Actually, your thought on a timed Ajax test is an excellent idea. I'm not sure that is exactly what StackOverflow uses, but it checks periodically to see if other answers have been posted and shows the user, on an interval, if there are updates.

I think this is ideal for these reasons:

  • It's unobtrusive - the reader can easily ignore the update if they don't care
  • It won't waste bandwith - no reloading unless the user chooses to
  • It's informative - the user knows there's an update and can choose to act on it.

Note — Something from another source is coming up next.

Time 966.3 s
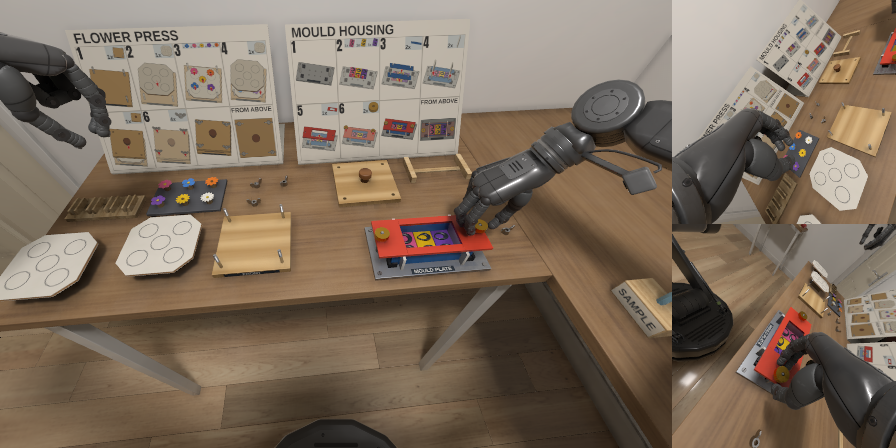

My take on how - have the ajax script send off the latest post id to a script that checks for new scripts. This script can query your database to see if there are any new posts, and how many there are. It can return this number. If there are new posts, show some (non modal) message including the number of updates, and let the user decide what to do about it.

You can use the setInterval function in javascript.

here's a sample

setInterval("refresh function", milliseconds, lang);

You will use it passing a name to a function that actually refresh the page for the first param and the number of milliseconds between refresh for the second param (300000 for 5 minutes). The third parameter lang is optional

If the user would be interacting with the scores and clicking on things it would be a little rude to just refresh the page on them. I think doing something like a notification that the page has been updated would be ideal.

I would use jQuery and do an ajax call to the file on the server or something that will return the updated data. If it's newer than throw up a Growl message

Gritter - jQuery Growl System Demo of what a Growl is using Gritter

A Growl message would come up possibly with whatever was changed, new scores and then an option within that message to refresh and view the new results.